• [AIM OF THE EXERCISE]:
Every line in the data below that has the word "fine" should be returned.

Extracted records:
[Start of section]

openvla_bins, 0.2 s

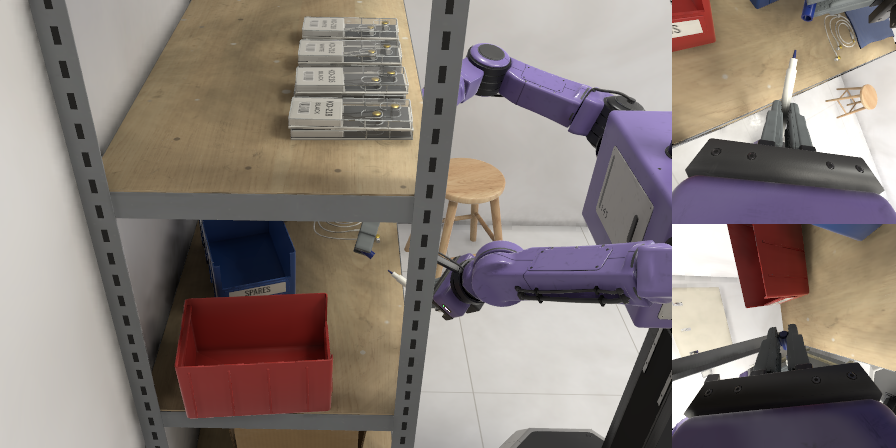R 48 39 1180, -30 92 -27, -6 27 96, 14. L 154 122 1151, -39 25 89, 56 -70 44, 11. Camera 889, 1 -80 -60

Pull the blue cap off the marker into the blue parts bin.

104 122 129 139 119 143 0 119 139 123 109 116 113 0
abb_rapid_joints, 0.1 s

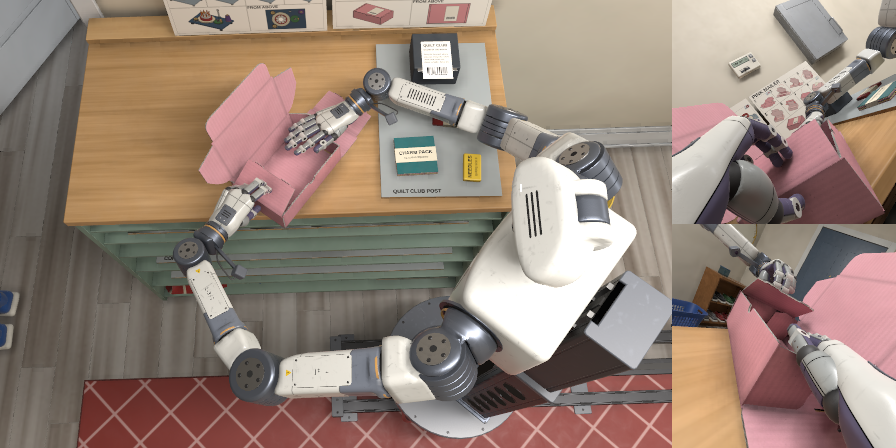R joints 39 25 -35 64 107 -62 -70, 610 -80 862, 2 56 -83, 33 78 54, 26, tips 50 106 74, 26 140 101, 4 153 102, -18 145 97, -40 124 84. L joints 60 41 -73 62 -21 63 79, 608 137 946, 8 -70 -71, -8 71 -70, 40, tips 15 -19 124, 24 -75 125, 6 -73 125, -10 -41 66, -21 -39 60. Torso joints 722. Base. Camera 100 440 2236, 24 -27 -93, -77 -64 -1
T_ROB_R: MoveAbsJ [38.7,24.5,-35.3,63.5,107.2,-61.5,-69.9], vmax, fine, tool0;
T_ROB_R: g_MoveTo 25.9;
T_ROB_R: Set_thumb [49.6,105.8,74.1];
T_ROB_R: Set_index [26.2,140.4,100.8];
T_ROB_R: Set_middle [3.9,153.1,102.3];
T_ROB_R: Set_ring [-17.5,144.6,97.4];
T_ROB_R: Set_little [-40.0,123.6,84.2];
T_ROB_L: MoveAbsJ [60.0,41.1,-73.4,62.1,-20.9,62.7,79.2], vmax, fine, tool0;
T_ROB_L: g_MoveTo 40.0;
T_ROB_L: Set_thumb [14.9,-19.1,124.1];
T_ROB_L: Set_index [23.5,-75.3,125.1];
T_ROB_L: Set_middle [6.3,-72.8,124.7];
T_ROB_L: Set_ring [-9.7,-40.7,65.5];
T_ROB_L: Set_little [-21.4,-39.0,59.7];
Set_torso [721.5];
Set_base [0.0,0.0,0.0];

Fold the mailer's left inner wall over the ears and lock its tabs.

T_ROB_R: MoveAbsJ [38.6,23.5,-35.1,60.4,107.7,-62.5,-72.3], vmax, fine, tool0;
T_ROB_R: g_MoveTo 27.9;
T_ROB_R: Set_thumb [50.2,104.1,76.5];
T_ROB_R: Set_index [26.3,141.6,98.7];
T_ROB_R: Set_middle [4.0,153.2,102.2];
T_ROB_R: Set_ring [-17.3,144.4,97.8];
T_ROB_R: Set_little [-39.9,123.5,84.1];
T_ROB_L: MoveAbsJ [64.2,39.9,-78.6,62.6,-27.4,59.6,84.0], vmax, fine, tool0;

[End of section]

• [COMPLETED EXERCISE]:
T_ROB_R: MoveAbsJ [38.7,24.5,-35.3,63.5,107.2,-61.5,-69.9], vmax, fine, tool0;
T_ROB_L: MoveAbsJ [60.0,41.1,-73.4,62.1,-20.9,62.7,79.2], vmax, fine, tool0;
T_ROB_R: MoveAbsJ [38.6,23.5,-35.1,60.4,107.7,-62.5,-72.3], vmax, fine, tool0;
T_ROB_L: MoveAbsJ [64.2,39.9,-78.6,62.6,-27.4,59.6,84.0], vmax, fine, tool0;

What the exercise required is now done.